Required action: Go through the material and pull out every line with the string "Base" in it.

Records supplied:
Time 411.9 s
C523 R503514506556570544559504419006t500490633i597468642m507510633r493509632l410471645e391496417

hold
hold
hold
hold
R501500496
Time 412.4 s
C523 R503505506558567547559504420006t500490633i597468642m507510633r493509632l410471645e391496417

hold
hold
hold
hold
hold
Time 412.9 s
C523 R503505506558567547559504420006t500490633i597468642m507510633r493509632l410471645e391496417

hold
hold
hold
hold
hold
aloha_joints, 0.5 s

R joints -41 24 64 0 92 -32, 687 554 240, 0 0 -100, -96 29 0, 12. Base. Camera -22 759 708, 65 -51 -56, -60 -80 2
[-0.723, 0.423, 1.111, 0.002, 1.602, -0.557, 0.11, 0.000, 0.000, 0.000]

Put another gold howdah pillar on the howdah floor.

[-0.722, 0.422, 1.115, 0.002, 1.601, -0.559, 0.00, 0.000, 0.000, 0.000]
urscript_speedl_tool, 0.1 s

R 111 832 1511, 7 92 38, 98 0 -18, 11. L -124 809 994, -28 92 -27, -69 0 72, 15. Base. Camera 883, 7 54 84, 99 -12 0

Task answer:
R joints -41 24 64 0 92 -32, 687 554 240, 0 0 -100, -96 29 0, 12. Base. Camera -22 759 708, 65 -51 -56, -60 -80 2
R 111 832 1511, 7 92 38, 98 0 -18, 11. L -124 809 994, -28 92 -27, -69 0 72, 15. Base. Camera 883, 7 54 84, 99 -12 0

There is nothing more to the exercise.